Jessica Ennis-Hill's Jennis Fitness exercise programme has a series of Outdoor Body Blasts (OBB), which make a great outdoor addition to your weekly workouts. So, what is an OBB, why are they good for you and how can you try one today? Jessica Ennis-Hill explains all…
As well as doing my Jennis Fitness Circuits (JFCs), I try to get an outdoor exercise session in once or twice a week, which is something that I call an Outdoor Body Blast (OBB).
Within the Jennis Fitness programme, there are currently three varieties of OBB that you can choose from – HIIT Run sessions, Short Jennis-Hill Repeats and Sprint Diagonals. They’re all 29 minutes long or under, and each is tailored towards beginner, intermediate and advanced levels.
Research shows that when people spend more time outside, it reduces anxiety levels and improves mood
Why do you recommend OBBs?
In addition to being fantastic cardio blasts, exercising outdoors is proven to be great for your mental health. According to my coach Toni Minichiello: “Research shows that when people spend more time outside, it reduces anxiety levels and improves mood. It also supports an increase of serotonin, dopamine and endorphins, which are the feel-good hormones that help you feel calmer and happier, relieve stress and boost happiness.”
Add the endorphin-boosting benefit of exercise and an outdoor session (if you can fit one in) is a double whammy of goodness. The other reason I recommend OBBs is that they can add variety to your sessions, which confuses your body and helps you get fitter.
Want to know more about our three different OBBs? Read on for a brief overview. For more info on each, click on the link below each one…
OBB 1: HIIT Runs
These are bursts of running of different lengths and intensity, followed by short rest periods of slow jogging. (Don’t worry, if you’re struggling, you can walk or stand still.)
There’s a programme to follow but to make it super-easy, the sessions are audio-guided, so bring your running headphones and I’ll talk you through when to run, how long for and how long to recover. These sessions work because, like other HIIT sessions, HIIT Runs force our body to switch between anaerobic and aerobic systems for energy – fast-tracking biological reactions that improve fitness and cell health.
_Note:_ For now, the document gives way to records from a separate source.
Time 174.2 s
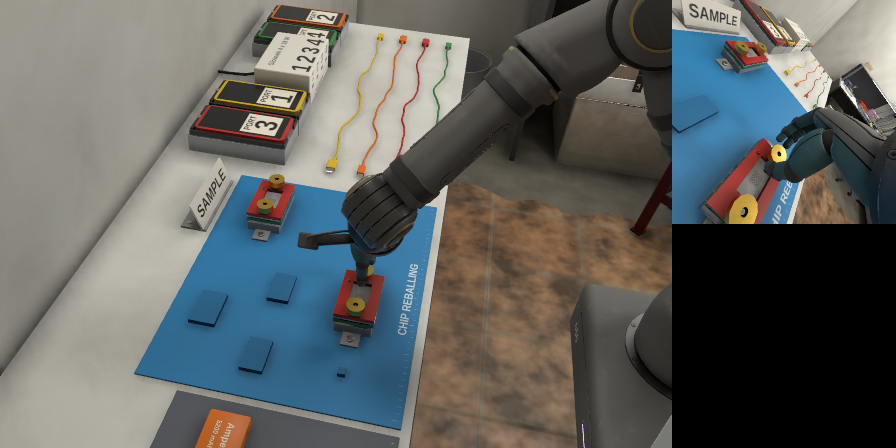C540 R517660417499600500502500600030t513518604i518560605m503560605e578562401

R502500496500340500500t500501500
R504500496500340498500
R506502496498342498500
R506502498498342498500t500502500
They are tough sessions and were always mega-challenging when I was training professionally – but they are quite fun in a weird way, too.
OBB 2: Sprint Diagonals
Sprint Diagonals were one of my favourite training sessions because they’re really simple and really effective. What’s even better is that they use the markings of a football pitch to let you know when you should sprint and when you should jog, so you don’t need any fancy equipment.
Just as with HIIT Run sessions, it works by alternating high-intensity exercise with recovery periods – forcing your body to adapt to different paces, which improves cardio efficiency. With the Jennis Fitness Sprint Diagonals, we have helped you adapt the session to your fitness level but adapting the number of reps and sets you do. You can find out more in the link below.
Running on an incline raises your heart rate, oxygen consumption and calorie burn, while also providing brilliant resistance training for your legs and bum.
OBB 3: Short Jennis-Hill Repeats
This is another favourite of mine and one that I still do regularly around the hills of Sheffield. In essence, Short Jennis-Hill Repeats are when you sprint up a hill as fast as you can, walk back down to your starting point, wait there until two minutes is up – and then do sprint up the hill all over again!
Hill repeats are a key feature of any training programme because they’re such a challenge to the body. Running on an incline raises your heart rate, oxygen consumption and calorie burn, while also providing brilliant resistance training for your legs and bum.
For the Short Jennis-Hill Repeats in the Jennis Fitness programme, we have adapted sessions to suit your fitness levels, so you can choose the one that suits you. All you need to get going is a a long-ish hill to challenge yourself up, plus a phone or a watch so you can time your rest periods after each sprint. This one is fun. Honest.